Well, since the user was specifically asking for a comparison of TLA+ with systems like Coq, Agda and Idris, I should think that the question "how would I represent the logic TLA uses, given a language like Coq/Agda/Idris i.e. a functional (dependently-typed) language?" is quite relevant! (Perhaps even more relevant than the issue of what happens to be better known among academics in the formal-methods community.)

> A failure to find a counterexample most definitely amounts to a proof of correctness. It is not a deductive proof in the logic, but a proof nonetheless

This is of course true if the model checking is exhaustive. Given that TLA+ is most often tuned "for use in industry on large, real-world systems" however, most uses of model checking are probably not going to exhaustively check the relevant state space.

(Similar to the underlying reason why the vast majority of users in industry would probably focus on the model-checking component in TLA+, not the fact that it also happens to include a proof assistant.)

> ...Now, all formal methods -- whether Coq or TLA+ -- have severe scalability limitations. Very roughly, one could verify about 2000 lines of specification...

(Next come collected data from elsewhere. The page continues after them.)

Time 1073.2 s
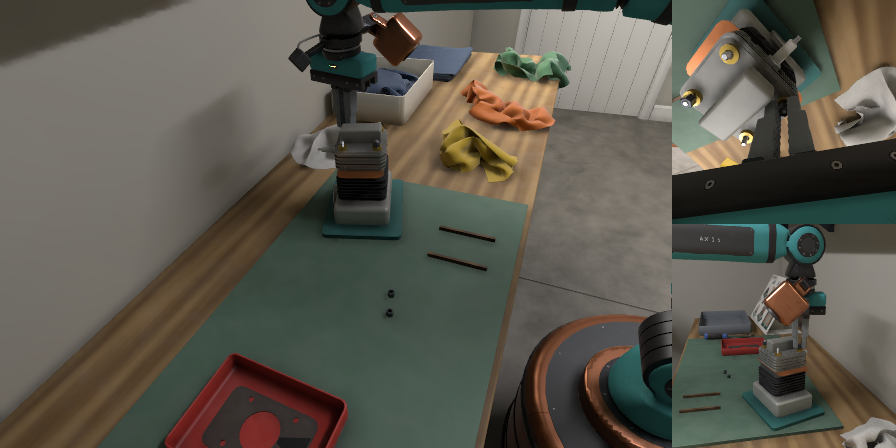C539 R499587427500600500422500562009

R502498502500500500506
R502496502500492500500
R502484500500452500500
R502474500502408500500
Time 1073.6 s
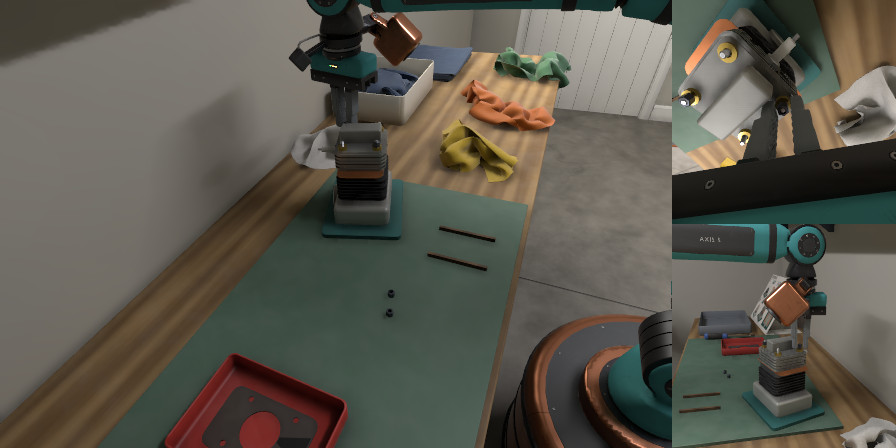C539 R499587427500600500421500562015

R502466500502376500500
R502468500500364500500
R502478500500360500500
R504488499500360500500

(This is of course a very real challenge, but type checkers are far more scalable than that, and there are reasons to expect that this may generalize to other "local", "shallow" properties like simple checking of pre- and post- conditions ("design by contract"), or the sort of resource-based and region-based checking that is now being used for systems like Rust. This is where end-to-end methods might have real potential.)

pron · on April 14, 2019

> This is of course true if the model checking is exhaustive.

If it isn't exhaustive, it isn't model checking (i.e. it doesn't check that your program/spec is a model of a formula that describes some correctness property).

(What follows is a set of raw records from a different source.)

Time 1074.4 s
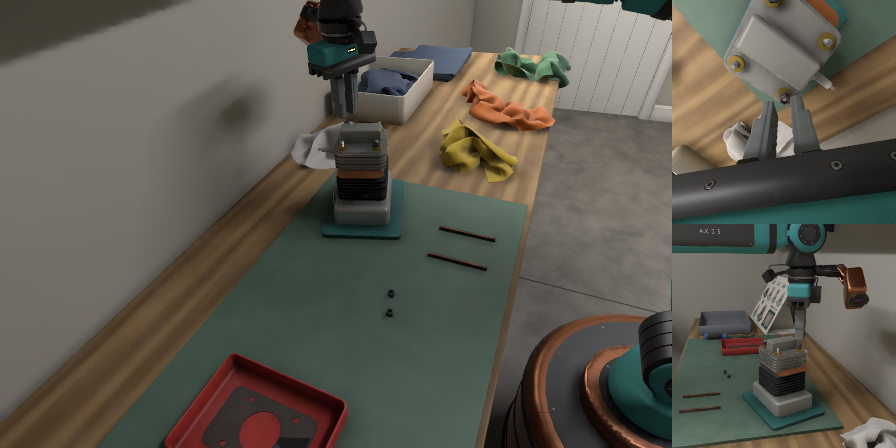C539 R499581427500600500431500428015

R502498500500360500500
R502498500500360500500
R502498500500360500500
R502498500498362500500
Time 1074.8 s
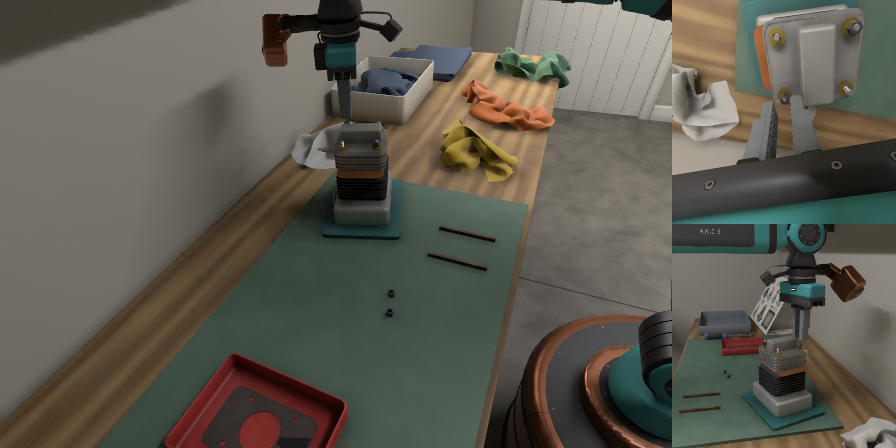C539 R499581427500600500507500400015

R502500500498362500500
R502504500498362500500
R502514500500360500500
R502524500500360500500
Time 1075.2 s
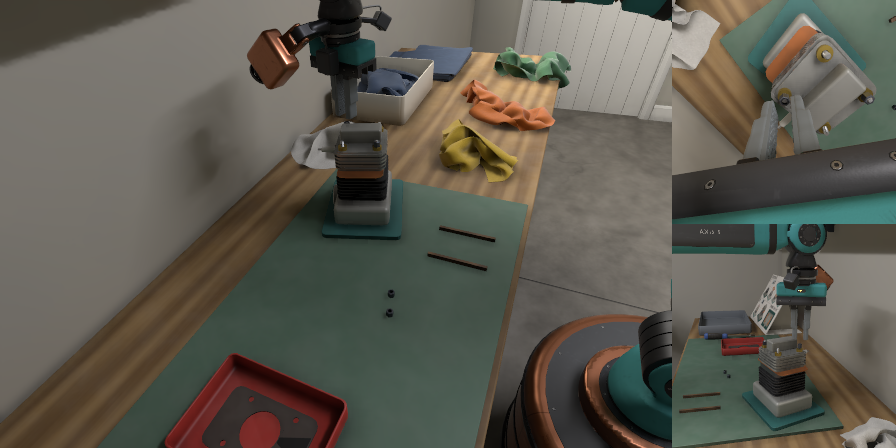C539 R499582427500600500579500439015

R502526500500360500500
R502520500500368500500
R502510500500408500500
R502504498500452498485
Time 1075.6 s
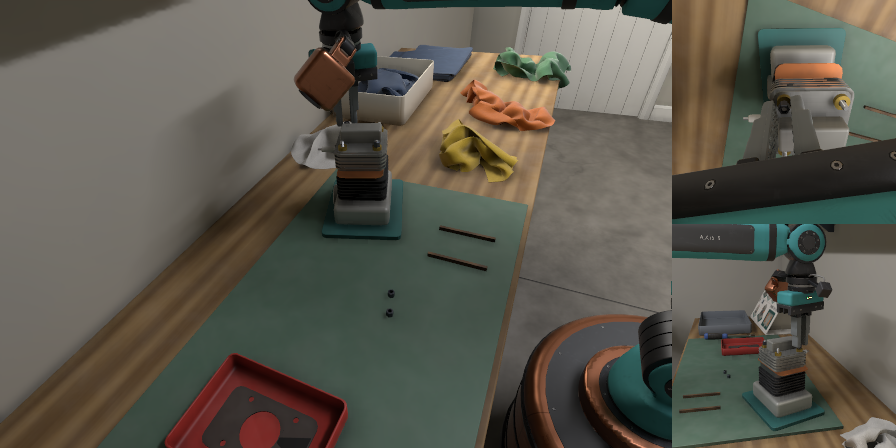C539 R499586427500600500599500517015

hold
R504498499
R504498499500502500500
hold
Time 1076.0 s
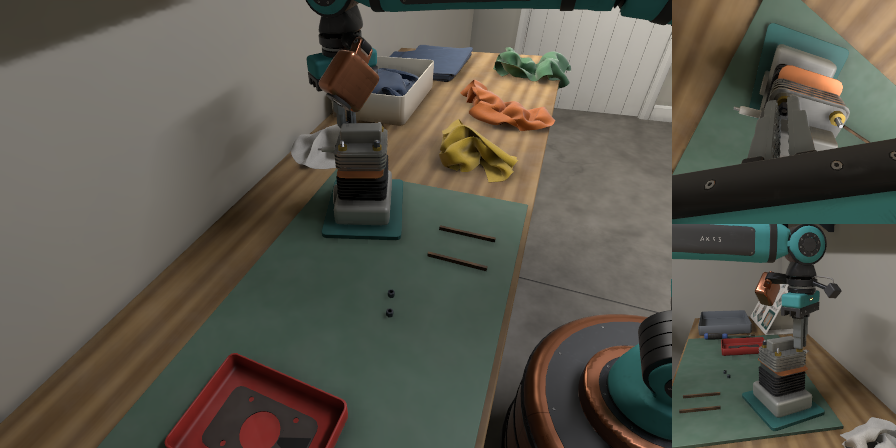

> most uses of model checking are probably not going to exhaustively check the relevant state space.

Ah, so what happens there is that you check a finite instance derived from your specification. I.e., instead of checking a specification for n ∈ Nat, you check a derived specification where n ∈ 0..4. But it's a proof of the correctness for the specification that is actually checked. Obviously, a model checker can't prove something it can't check (same goes for deductive proofs).

pron · on April 15, 2019

> Perhaps even more relevant than the issue of what happens to be better known among academics in the formal-methods community.

Definitely temporal logic, then :) FP is rare in formal methods, but is well known in programming language research. There is a small intersection of the two fields (proof assistants, dependent types), but I doubt it even makes out 10% of formal methods research (most of which is around model checking and static analysis).

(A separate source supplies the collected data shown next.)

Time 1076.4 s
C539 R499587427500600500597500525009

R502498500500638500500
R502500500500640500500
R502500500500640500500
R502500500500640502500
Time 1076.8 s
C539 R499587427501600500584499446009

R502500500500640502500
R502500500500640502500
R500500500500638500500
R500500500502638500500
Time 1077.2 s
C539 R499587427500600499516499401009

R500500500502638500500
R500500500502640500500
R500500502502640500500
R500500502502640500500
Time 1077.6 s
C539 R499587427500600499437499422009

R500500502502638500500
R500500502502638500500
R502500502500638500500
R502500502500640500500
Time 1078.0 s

> but type checkers are far more scalable than that, and there are reasons to expect that this may generalize to other "local", "shallow" properties like simple checking of pre- and post- conditions ("design by contract"), or the sort of resource-based and region-based checking that is now being used for systems like Rust. This is where end-to-end methods might have real potential.

We know what kind of properties you can scale, and the method of checking them -- either by type checking or any other form of abstract interpretation -- is not relevant (none can do a better job than the others). Those are inductive (or, since if you like programming language theory, the compositional) properties. Unfortunately, most deep properties are not inductive; this means that proving them using scalable inductive techniques (type preservation is an inductive property as are the inferences in any deductive system) would always require a long proof, that exists somewhere in a huge search space.

So, type checkers, model checkers and static analysis are all scalable for the same properties, and not scalable also for the same ones.

Also, there are no end-to-end methods, as far as I know. There are just projects small enough, and people devoted enough to do incredibly tedious work.

hwayne · on April 15, 2019

> I think that in computer science in general and formal methods in particular, temporal logic is more well known than all other modal logics combined (and probably more than even the name or concept of modal logic).

Man it'd be super fun to write an overview essay on all the kinds of modal logic used in CS that _aren't_ temporal logic.